I have to re-read my…“Credentials Please” post to find out why some of you guys are so damn good…You included Rod, I noticed that you are on point on every issue you respond to…Nice work man


When the problem first appeared to me I questioned my competitors and we came to the consensus that the contaminated fluid might be causing the problem and experimented on automobiles that were in fleets that we serviced. The flush and filter seemed to often clean up the problem but less often than not. For drive up customers nothing but replacement was ever recommended by me. The problem seemed to have been caused by a combination of aging internal seals that hardened and ground into fine particles.When cold the aging seals were possibly getting near brittle??? But I have heard other explanations that seem to make sense.
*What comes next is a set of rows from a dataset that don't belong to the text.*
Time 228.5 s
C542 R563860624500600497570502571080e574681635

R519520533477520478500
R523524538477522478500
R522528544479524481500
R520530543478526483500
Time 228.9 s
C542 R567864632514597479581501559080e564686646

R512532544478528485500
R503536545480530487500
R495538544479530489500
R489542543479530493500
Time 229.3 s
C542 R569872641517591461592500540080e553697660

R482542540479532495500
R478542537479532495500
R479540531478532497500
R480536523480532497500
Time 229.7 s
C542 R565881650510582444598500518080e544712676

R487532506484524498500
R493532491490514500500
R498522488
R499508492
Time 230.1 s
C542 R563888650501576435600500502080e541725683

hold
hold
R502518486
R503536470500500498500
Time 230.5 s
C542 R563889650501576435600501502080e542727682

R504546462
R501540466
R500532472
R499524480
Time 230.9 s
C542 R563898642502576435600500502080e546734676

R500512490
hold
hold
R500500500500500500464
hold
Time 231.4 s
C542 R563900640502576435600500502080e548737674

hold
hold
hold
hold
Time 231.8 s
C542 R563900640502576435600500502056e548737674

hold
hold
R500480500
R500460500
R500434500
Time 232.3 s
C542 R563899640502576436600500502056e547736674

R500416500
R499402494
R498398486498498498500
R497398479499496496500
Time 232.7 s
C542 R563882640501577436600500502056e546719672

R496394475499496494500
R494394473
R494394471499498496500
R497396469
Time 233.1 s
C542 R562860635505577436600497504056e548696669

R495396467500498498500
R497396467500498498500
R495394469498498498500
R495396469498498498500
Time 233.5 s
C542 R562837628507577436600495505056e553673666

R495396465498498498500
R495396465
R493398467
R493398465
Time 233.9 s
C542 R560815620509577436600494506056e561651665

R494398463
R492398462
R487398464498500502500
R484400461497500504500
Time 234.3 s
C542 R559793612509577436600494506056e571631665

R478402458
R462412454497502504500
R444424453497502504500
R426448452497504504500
I stripped a few racks down that failed in that manner and could see no obvious wear or failed parts. If the rack bearing failed the end seal would fail and the rack would leak into the boot.

And thank you for the compliment Blackbird. It seems that many years working on so many different vehicles and various pieces of equipment have taught me a few lessons. You seem to have pulled a few OPs feet out of the fire, so to speak. I just wish more would get back to post the results of our advice.